We also assessed the patients’ survival prognosis risk using the Cox proportional hazards regression model and designating HR > 1 or HR < 1 with p < 0.05 as the cutoff value. Using the same procedure as that for selecting genes for the Kaplan–Meier survival curve, we selected genes in the LKB1 mutant patient group whose HR > 1 or HR < 1 with p < 0.05, and in the LKB1 wild-type patient group whose HR > = 1 or HR < 1 with p > 0.05.

Gene function enrichment analysis

We used GSEA (gene set enrichment analysis) to explore the function of selected genes. GSEA is software that can provide scores based on gene expression and acquired pathways associated with gene function. In our study, we used two gene set databases, h.all.v6.0.symbols.gmt and c2.cp.kegg.v6.0.symbols.gmt, to analyze our target genes with GSEA 3.0. After we divided LKB1 mutant NSCLC patients into two groups according to the expression of our target genes, we separately analyzed the function of our two target genes, TRIM2 and SH3RF1.

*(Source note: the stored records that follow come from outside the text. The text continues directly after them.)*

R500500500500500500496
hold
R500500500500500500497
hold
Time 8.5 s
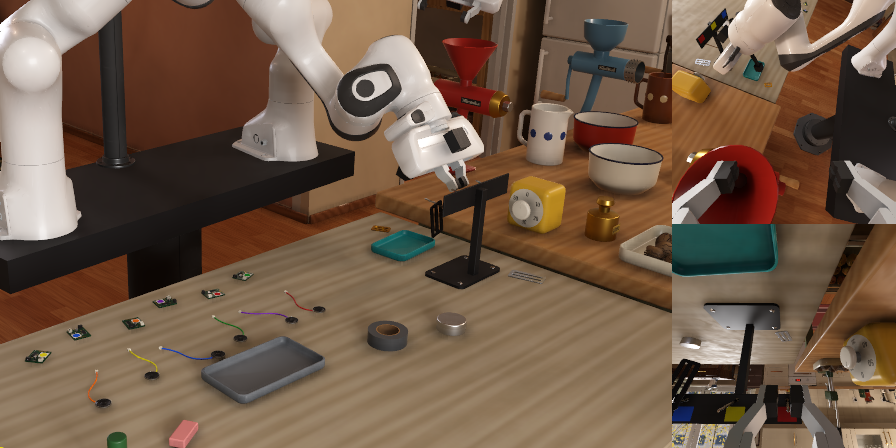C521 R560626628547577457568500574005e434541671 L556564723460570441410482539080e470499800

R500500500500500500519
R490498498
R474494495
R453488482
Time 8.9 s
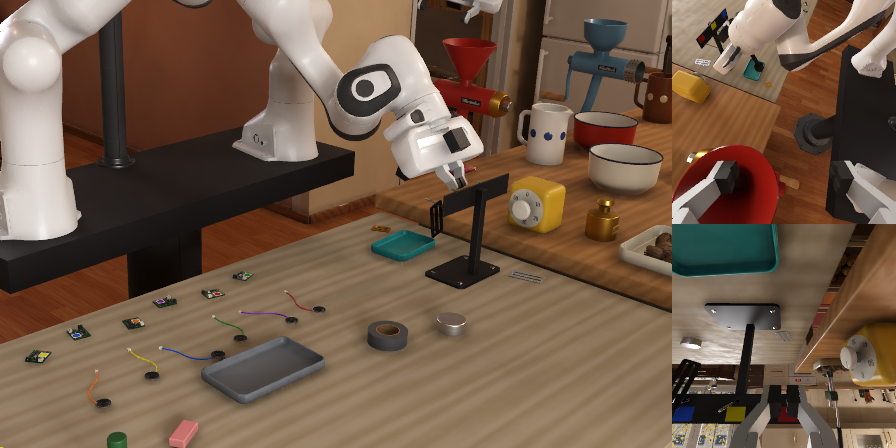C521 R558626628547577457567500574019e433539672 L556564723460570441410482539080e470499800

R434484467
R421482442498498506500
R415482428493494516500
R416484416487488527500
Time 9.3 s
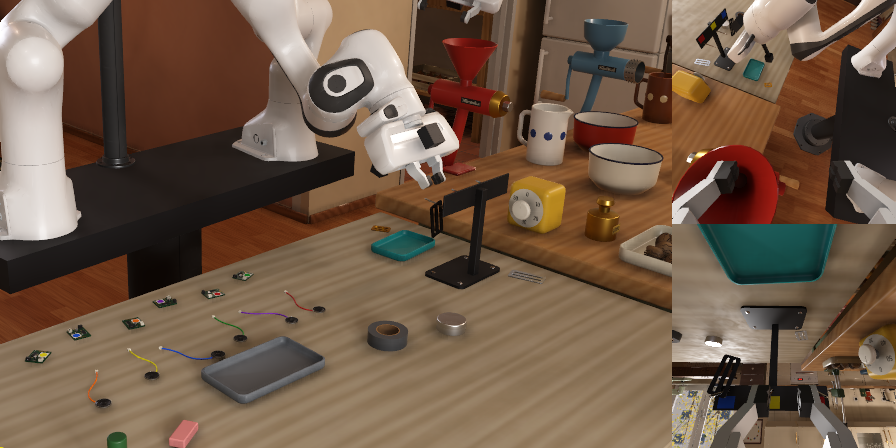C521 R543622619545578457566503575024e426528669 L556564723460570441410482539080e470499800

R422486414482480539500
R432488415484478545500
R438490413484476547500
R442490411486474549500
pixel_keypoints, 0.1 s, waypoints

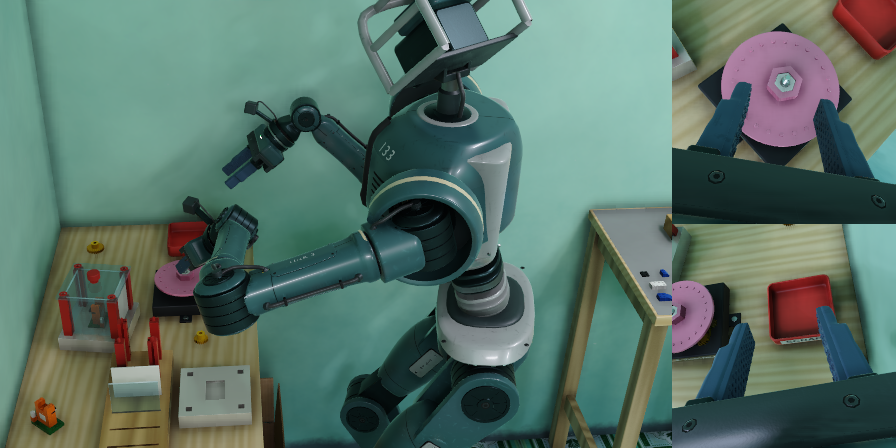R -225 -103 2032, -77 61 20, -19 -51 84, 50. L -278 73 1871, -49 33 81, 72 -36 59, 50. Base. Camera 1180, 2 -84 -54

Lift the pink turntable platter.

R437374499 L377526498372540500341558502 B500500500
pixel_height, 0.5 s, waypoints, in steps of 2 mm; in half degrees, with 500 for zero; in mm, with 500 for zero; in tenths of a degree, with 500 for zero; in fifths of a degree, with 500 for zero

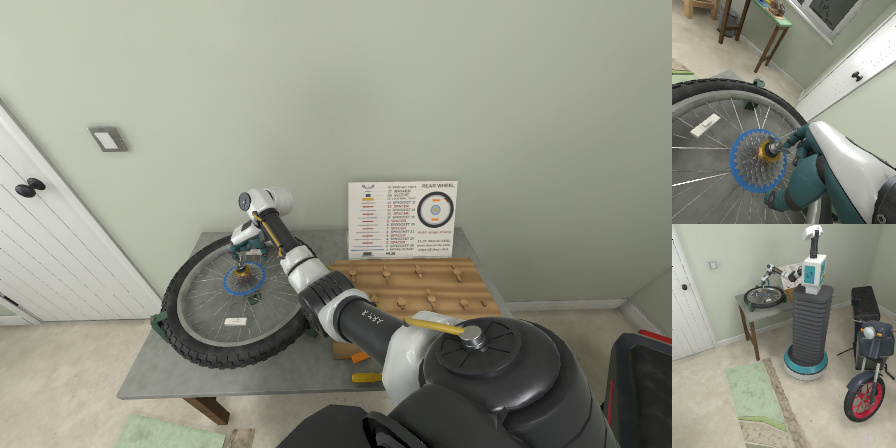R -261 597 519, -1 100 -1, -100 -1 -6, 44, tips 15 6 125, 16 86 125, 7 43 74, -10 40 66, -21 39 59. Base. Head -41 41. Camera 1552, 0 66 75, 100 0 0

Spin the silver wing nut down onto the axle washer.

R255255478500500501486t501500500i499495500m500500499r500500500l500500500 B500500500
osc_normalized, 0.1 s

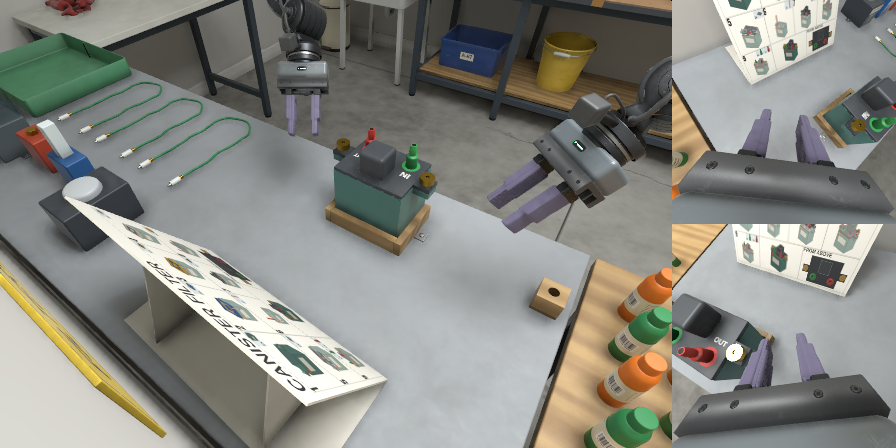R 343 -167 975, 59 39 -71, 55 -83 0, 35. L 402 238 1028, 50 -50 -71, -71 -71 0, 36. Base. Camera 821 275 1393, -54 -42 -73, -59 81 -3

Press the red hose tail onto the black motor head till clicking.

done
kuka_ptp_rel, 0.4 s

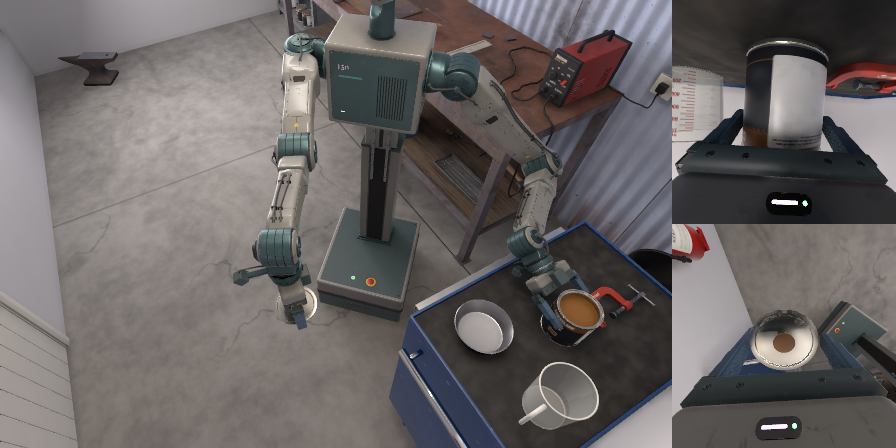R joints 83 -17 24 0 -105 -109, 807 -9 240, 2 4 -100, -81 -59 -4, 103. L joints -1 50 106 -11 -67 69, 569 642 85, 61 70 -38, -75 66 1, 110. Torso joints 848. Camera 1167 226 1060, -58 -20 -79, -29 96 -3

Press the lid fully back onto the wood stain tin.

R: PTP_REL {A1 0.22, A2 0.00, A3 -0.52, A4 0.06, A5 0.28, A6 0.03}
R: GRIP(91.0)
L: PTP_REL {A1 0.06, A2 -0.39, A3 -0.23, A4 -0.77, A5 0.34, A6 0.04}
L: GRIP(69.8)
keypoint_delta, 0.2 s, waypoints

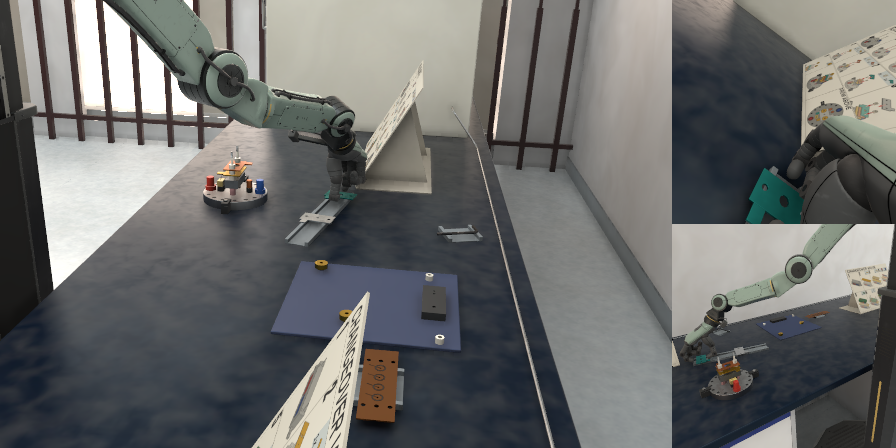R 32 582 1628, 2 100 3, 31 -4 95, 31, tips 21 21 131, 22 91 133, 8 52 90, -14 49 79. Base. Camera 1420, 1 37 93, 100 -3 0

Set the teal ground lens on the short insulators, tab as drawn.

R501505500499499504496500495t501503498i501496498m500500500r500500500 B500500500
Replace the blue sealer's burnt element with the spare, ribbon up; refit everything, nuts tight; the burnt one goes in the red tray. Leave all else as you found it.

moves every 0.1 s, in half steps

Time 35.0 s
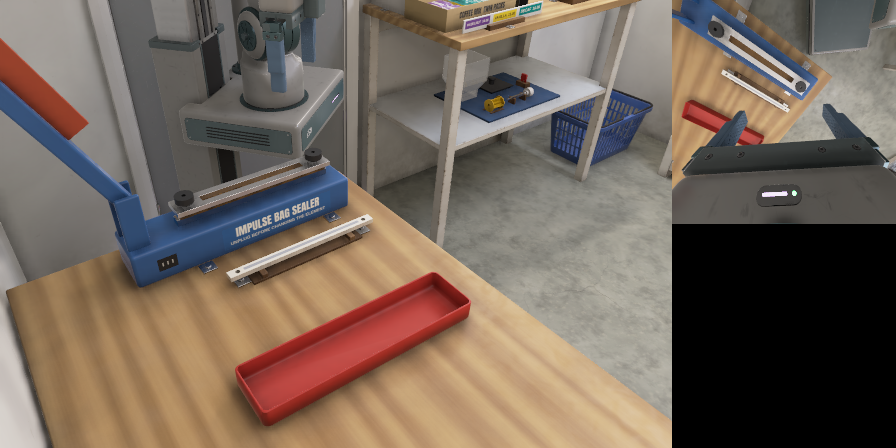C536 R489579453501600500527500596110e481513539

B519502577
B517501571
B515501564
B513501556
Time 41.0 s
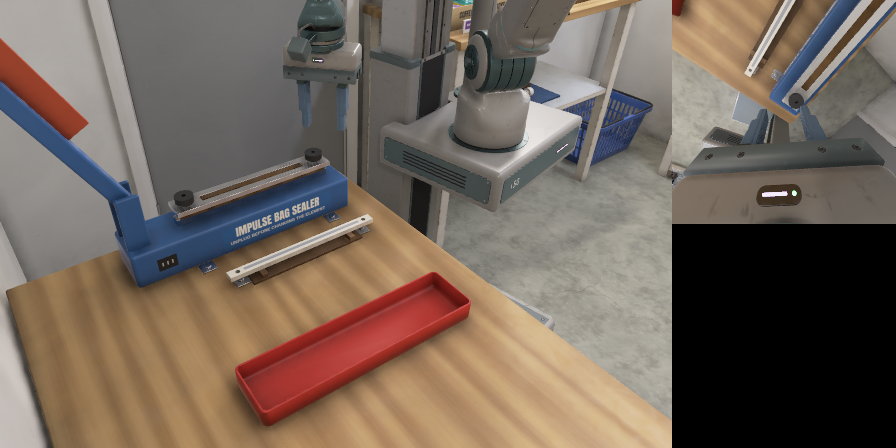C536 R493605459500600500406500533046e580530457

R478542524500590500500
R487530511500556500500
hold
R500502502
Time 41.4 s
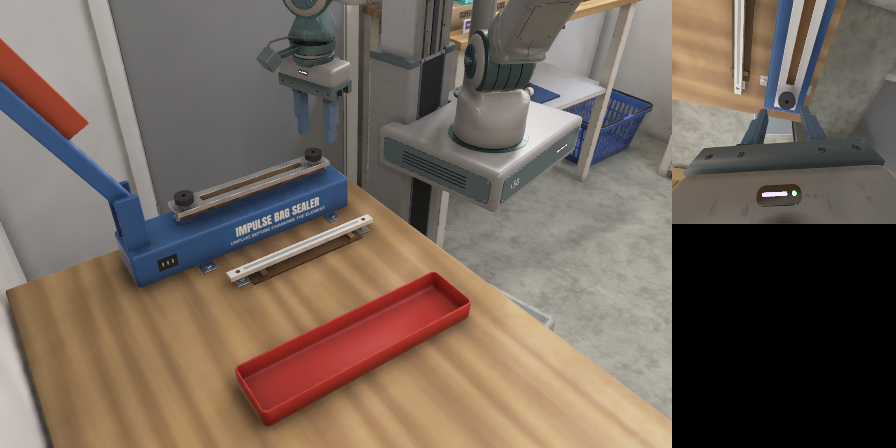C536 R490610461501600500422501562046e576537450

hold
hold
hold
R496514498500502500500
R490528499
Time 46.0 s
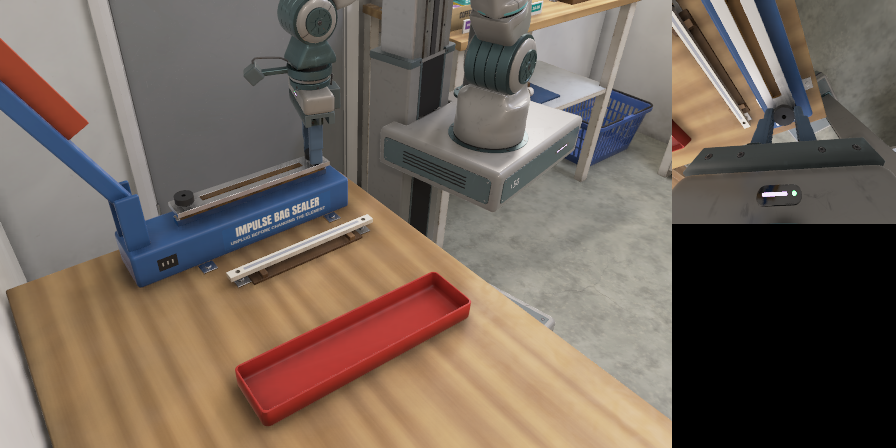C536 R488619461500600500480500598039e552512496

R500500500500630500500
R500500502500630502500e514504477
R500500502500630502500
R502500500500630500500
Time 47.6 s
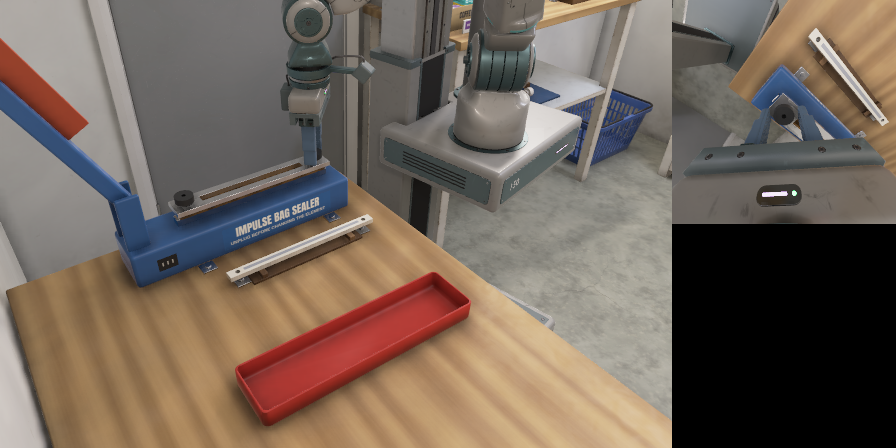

Novelty and Impact Statements

This is the first research study to explore ubiquitin-associated genes in LKB1 mutant and wild-type groups. We found that SH3RF1, an E3 ubiquitin-protein ligase, might be directly up-regulated by LKB1. SH3RF1 has great clinical potential to act as a new diagnostic biomarker and indicator for evaluation of the survival and prognosis in lung adenocarcinoma patients with LKB1 mutation, and it is also a potential therapeutic target.